No one wishes to be frivolous about the current pandemic. It’s still real and should still be respected. Wear the mask. Pay attention to who is around you. Etc.
There is an aspect of the virus, though, that for me has been no problem at all. I spent many years in corporate business, an endeavor that I did not much enjoy and am glad to have left, a departure that took place about twenty years ago. Business did allow me to make some money, which very much helped in raising a family. It also enabled me to hone my skills as a conversationalist, skills that were always with me anyway, even without business.
I’ve been pursuing a different profession since I left business, which is to write fiction. (Full time. I’d been writing throughout my time in business, during lunch.) One can argue that that’s hardly a profession, since it is close to impossible to make enough money to support yourself and a family on creative-writing-wages. But the one thing you must have to make that pursuit fruitful is time alone. I suspect no one has ever completed a novel while working in one of those workplace offices that have been the rage for the last few decades. Everybody in one room, long tables, workstations everywhere, IT guys abounding, noise, and blather everywhere, and no privacy.
For the writer, solitude is the requirement for doing fiction. You are always alone and, if you have talent, are always involved in a complicated conversation with yourself. This sort of thing can be an enormous challenge, which I think explains much of the bad fiction being written today in the United States.

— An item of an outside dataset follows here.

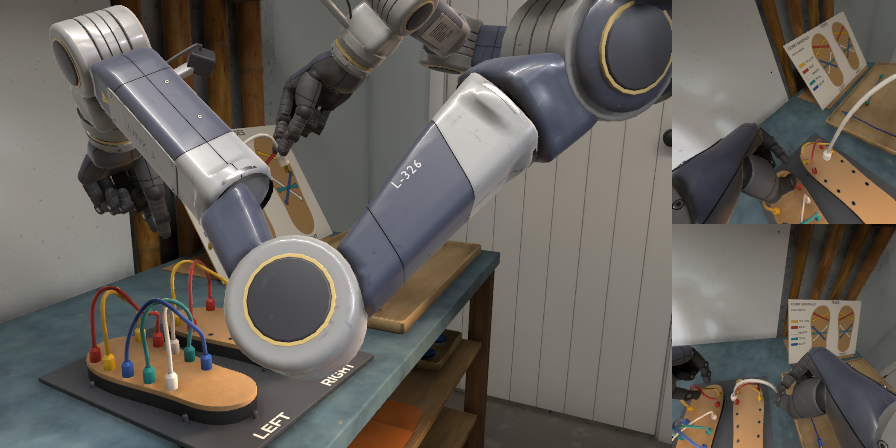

In a dark world, many fiction writers fall into the trap of simply accepting that darkness and feeling that they must write about it exclusively. So, these days we have buckets of novels written about how featureless life is. They are often slim volumes about small lives, in the manner of, say, Camus’s The Stranger, as in this, written by Camus himself: “She wanted to know if I loved her. I answered the same way I had the last time, that it didn’t mean anything but that I probably didn’t.” It may be that Camus was a good writer…maybe. But, like his, most of the contemporary novels I’ve attempted reading that try to explain the current emotionally plain, viewless atmosphere are themselves viewless. Plain, as well. Yes, they give you an idea of what it is to live in these times of Corona virus shutdown and political cluelessness (except for President Biden and most, although not all, other Democrats.) But, to get that, all you need do is look around. To write well about it is another matter. Simply spelling out emotional barrenness —- one novel after another —- isn’t enough.
But, of course, the fine novel, rare as it is, is out there. You must keep looking. For me, at least for now, García Márquez will have to do. His work still has it in spades, although his time has passed. Edith Wharton too, although even she would have trouble these days, since so much of her work depended on fascinating conversation between compelling women. Wharton’s characters were unhappy, but very much more than just unhappy.
But try Sebastian Barry, whom I’ve just begun reading…his The Whereabouts of Eaneus McNulty. Vera by Carol Edgarian. All the Light We Cannot See by Anthony Doerr.
And…may I suggest another novel that I like, The Moment Before, the author of which is a particularly close friend.
It’s out there, that novel. It’s being written now…somewhere. We mustn’t give up. We’ll find it. Keep looking.